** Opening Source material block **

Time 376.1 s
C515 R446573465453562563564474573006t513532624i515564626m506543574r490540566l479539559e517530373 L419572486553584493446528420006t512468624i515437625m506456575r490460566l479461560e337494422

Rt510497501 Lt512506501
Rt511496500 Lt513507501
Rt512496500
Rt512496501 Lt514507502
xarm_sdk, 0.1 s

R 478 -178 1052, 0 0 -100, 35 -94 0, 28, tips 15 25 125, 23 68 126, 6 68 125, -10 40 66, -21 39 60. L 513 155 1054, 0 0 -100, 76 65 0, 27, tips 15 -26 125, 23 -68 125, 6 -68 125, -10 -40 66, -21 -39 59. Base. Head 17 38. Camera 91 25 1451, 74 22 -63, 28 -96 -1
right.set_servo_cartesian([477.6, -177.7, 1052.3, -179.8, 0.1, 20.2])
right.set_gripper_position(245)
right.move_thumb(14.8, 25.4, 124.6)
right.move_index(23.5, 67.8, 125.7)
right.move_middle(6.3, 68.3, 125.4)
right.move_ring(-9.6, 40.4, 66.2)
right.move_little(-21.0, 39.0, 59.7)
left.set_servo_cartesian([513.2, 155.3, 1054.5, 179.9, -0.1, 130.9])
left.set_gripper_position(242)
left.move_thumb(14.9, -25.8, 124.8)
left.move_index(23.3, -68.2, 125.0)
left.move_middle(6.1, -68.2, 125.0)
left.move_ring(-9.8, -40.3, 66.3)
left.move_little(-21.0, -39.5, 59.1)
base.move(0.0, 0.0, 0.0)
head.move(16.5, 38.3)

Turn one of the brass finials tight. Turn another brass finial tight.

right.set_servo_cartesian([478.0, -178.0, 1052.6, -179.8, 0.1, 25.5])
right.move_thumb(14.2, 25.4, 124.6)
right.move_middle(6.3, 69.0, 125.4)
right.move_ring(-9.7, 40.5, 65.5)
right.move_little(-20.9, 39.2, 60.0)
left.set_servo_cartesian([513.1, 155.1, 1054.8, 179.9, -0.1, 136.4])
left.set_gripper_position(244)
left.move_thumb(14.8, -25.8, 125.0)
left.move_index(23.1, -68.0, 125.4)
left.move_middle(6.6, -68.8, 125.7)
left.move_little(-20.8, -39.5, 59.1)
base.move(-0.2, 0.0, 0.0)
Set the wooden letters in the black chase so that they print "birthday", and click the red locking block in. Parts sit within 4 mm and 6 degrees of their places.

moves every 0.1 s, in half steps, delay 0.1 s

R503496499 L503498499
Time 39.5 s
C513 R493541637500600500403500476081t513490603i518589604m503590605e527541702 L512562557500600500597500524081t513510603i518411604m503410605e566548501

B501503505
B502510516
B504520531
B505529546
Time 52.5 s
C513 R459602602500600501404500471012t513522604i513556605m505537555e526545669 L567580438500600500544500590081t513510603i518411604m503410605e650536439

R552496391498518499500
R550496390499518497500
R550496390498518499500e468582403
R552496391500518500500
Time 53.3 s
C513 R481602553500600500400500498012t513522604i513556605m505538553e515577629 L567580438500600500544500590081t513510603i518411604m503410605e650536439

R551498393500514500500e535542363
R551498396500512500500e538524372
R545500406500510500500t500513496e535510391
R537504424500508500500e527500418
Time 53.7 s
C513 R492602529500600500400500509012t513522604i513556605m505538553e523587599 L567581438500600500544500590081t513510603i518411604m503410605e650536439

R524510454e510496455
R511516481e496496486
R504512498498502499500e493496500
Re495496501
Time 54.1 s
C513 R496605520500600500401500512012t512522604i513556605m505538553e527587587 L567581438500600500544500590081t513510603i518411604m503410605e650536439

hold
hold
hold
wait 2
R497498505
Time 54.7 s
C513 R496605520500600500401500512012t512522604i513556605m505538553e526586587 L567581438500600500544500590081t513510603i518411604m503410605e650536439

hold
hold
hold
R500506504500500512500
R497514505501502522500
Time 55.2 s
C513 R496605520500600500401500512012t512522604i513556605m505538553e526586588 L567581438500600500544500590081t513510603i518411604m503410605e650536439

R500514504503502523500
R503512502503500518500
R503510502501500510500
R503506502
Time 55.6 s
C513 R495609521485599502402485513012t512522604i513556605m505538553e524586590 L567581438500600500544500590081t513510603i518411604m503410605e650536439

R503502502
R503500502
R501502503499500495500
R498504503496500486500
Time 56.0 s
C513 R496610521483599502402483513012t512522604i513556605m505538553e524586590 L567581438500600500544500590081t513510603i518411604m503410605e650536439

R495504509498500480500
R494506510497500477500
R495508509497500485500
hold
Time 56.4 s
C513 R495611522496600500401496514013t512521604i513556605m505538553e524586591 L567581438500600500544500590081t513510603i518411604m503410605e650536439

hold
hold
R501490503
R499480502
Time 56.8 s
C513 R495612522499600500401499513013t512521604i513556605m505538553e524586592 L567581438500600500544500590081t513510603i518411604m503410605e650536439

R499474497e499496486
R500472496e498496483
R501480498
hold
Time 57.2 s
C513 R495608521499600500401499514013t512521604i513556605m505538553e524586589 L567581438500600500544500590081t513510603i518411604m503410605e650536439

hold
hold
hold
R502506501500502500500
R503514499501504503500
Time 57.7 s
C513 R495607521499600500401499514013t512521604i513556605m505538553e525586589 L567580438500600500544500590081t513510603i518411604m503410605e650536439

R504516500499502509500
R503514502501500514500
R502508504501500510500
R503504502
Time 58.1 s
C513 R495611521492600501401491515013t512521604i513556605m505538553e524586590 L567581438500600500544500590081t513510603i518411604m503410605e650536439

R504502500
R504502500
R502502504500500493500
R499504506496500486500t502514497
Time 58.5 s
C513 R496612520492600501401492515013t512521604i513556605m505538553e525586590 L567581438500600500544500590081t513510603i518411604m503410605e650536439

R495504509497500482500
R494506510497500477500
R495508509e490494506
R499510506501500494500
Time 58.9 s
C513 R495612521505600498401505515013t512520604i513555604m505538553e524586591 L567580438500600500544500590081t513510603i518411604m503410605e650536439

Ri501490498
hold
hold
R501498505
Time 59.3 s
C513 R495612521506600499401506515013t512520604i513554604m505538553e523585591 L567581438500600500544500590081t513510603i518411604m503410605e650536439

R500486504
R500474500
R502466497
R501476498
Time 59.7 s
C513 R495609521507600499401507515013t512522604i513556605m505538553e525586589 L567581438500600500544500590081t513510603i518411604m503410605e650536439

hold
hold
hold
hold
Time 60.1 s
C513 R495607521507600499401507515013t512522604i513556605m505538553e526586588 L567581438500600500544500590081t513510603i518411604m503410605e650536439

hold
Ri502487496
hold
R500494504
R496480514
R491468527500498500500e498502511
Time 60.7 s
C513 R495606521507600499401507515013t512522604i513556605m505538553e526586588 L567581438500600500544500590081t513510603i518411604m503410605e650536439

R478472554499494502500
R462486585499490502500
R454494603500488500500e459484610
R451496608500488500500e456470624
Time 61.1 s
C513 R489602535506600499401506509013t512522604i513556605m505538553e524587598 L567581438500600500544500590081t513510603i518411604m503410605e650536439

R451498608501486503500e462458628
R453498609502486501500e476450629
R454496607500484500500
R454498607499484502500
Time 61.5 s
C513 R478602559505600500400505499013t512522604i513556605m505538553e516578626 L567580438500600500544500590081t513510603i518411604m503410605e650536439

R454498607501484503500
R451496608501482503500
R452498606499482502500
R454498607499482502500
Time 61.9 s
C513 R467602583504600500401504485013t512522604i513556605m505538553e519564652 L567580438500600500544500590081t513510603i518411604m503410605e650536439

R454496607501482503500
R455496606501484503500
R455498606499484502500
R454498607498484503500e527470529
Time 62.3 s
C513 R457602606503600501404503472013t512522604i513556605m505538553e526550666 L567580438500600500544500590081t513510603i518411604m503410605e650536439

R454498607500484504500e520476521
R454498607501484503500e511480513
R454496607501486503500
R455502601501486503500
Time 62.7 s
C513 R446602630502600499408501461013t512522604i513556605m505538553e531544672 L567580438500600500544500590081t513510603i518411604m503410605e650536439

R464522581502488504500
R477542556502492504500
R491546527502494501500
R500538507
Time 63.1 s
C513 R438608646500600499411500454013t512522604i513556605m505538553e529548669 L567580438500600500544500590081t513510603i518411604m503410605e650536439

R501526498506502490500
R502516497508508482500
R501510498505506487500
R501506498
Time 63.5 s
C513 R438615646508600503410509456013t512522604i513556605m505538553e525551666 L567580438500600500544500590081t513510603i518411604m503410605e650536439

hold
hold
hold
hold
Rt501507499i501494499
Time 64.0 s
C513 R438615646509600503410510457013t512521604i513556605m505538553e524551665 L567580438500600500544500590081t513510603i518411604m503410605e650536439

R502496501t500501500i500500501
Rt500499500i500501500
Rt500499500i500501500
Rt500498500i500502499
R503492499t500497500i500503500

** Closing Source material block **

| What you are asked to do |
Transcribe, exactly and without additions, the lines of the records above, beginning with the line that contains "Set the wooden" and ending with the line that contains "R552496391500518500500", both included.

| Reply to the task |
Set the wooden letters in the black chase so that they print "birthday", and click the red locking block in. Parts sit within 4 mm and 6 degrees of their places.

moves every 0.1 s, in half steps, delay 0.1 s

R503496499 L503498499
Time 39.5 s
C513 R493541637500600500403500476081t513490603i518589604m503590605e527541702 L512562557500600500597500524081t513510603i518411604m503410605e566548501

B501503505
B502510516
B504520531
B505529546
Time 52.5 s
C513 R459602602500600501404500471012t513522604i513556605m505537555e526545669 L567580438500600500544500590081t513510603i518411604m503410605e650536439

R552496391498518499500
R550496390499518497500
R550496390498518499500e468582403
R552496391500518500500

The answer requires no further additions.